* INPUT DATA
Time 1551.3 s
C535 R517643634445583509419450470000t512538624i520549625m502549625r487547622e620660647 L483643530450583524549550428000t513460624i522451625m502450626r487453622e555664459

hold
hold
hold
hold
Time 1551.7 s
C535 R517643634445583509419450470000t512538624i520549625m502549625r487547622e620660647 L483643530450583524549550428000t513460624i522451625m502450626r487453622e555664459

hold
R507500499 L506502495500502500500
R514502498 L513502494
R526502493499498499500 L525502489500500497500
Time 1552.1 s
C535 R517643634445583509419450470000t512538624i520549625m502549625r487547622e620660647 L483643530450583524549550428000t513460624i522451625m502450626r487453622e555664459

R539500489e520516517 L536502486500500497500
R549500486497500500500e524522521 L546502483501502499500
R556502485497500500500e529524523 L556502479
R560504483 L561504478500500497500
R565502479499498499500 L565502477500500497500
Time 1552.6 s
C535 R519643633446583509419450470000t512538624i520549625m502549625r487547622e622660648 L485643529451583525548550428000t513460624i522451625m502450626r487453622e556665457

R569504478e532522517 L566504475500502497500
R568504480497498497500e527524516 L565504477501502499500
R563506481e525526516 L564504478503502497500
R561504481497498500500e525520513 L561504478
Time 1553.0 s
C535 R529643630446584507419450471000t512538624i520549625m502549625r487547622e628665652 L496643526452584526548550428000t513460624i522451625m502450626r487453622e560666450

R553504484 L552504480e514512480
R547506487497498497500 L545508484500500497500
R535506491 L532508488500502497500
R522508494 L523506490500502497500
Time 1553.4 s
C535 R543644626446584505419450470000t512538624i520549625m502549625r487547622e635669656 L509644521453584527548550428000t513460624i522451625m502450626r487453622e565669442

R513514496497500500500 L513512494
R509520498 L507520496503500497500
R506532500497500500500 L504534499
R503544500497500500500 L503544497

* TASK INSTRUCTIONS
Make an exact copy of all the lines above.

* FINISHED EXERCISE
Time 1551.3 s
C535 R517643634445583509419450470000t512538624i520549625m502549625r487547622e620660647 L483643530450583524549550428000t513460624i522451625m502450626r487453622e555664459

hold
hold
hold
hold
Time 1551.7 s
C535 R517643634445583509419450470000t512538624i520549625m502549625r487547622e620660647 L483643530450583524549550428000t513460624i522451625m502450626r487453622e555664459

hold
R507500499 L506502495500502500500
R514502498 L513502494
R526502493499498499500 L525502489500500497500
Time 1552.1 s
C535 R517643634445583509419450470000t512538624i520549625m502549625r487547622e620660647 L483643530450583524549550428000t513460624i522451625m502450626r487453622e555664459

R539500489e520516517 L536502486500500497500
R549500486497500500500e524522521 L546502483501502499500
R556502485497500500500e529524523 L556502479
R560504483 L561504478500500497500
R565502479499498499500 L565502477500500497500
Time 1552.6 s
C535 R519643633446583509419450470000t512538624i520549625m502549625r487547622e622660648 L485643529451583525548550428000t513460624i522451625m502450626r487453622e556665457

R569504478e532522517 L566504475500502497500
R568504480497498497500e527524516 L565504477501502499500
R563506481e525526516 L564504478503502497500
R561504481497498500500e525520513 L561504478
Time 1553.0 s
C535 R529643630446584507419450471000t512538624i520549625m502549625r487547622e628665652 L496643526452584526548550428000t513460624i522451625m502450626r487453622e560666450

R553504484 L552504480e514512480
R547506487497498497500 L545508484500500497500
R535506491 L532508488500502497500
R522508494 L523506490500502497500
Time 1553.4 s
C535 R543644626446584505419450470000t512538624i520549625m502549625r487547622e635669656 L509644521453584527548550428000t513460624i522451625m502450626r487453622e565669442

R513514496497500500500 L513512494
R509520498 L507520496503500497500
R506532500497500500500 L504534499
R503544500497500500500 L503544497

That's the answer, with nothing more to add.